Aug 26 19:05:41 master-1 kube-controller-manager[5630]: E0826 19:05:41.618770 5630 core.go:76] Failed to start service controller: WARNING: no cloud provider provided, services of type LoadBalancer will fail
Aug 26 19:05:44 master-1 kube-controller-manager[5630]: E0826 19:05:44.797889 5630 resource_quota_controller.go:171] initial monitor sync has error: couldn't start monitor for resource "extensions/v1beta1, Resource=networkpolicies": un
Aug 26 19:05:46 master-1 kube-controller-manager[5630]: E0826 19:05:46.287091 5630 resource_quota_controller.go:437] failed to sync resource monitors: couldn't start monitor for resource "extensions/v1beta1, Resource=networkpolicies":
Aug 26 19:06:53 master-1 systemd[1]: kube-controller-manager.service: Start operation timed out.
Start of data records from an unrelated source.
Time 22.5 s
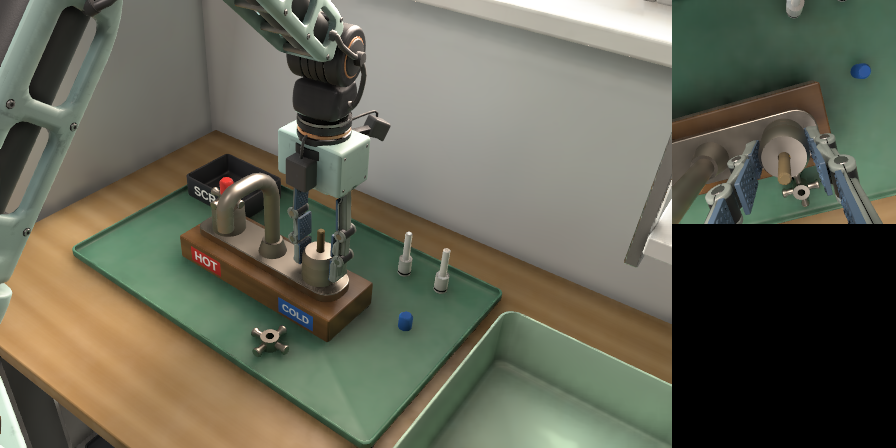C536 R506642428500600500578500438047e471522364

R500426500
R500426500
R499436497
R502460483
Terminating.
Aug 26 19:06:53 master-1 systemd[1]: kube-controller-manager.service: Failed with result 'timeout'.
Aug 26 19:06:53 master-1 systemd[1]: Failed to start Kubernetes Controller Manager.
-- Subject: Unit kube-controller-manager.service has failed
-- Defined-By: systemd
-- Support: http://www.ubuntu.com/support
--
-- Unit kube-controller-manager.service has failed.
--
-- The result is RESULT.
Aug 26 19:06:58 master-1 systemd[1]: kube-controller-manager.service: Service hold-off time over, scheduling restart.
Aug 26 19:06:58 master-1 systemd[1]: kube-controller-manager.service: Scheduled restart job, restart counter is at 1.
-- Subject: Automatic restarting of a unit has been scheduled
-- Defined-By: systemd
-- Support: http://www.ubuntu.com/support
--
-- Automatic restarting of the unit kube-controller-manager.service has been scheduled, as the result for
-- the configured Restart= setting for the unit.
Aug 26 19:06:58 master-1 systemd[1]: Stopped Kubernetes Controller Manager.
-- Subject: Unit kube-controller-manager.service has finished shutting down
-- Defined-By: systemd
-- Support: http://www.ubuntu.com/support
--
-- Unit kube-controller-manager.service has finished shutting down.
Aug 26 19:06:58 master-1 systemd[1]: Starting Kubernetes Controller Manager...
-- Subject: Unit kube-controller-manager.service has begun start-up
-- Defined-By: systemd
-- Support: http://www.ubuntu.com/support
--
-- Unit kube-controller-manager.service has begun starting up.
Aug 26 19:06:58 master-1 kube-controller-manager[5741]: Flag --address has been deprecated, see --bind-address instead.
I figured it out. I had type=Notify in my unit files, and it seems like the service daemons aren’t sending signals to systemd that the service is ready, so it was causing it to constantly restart. After removing that line from the unit files it seems to be consistently healthy.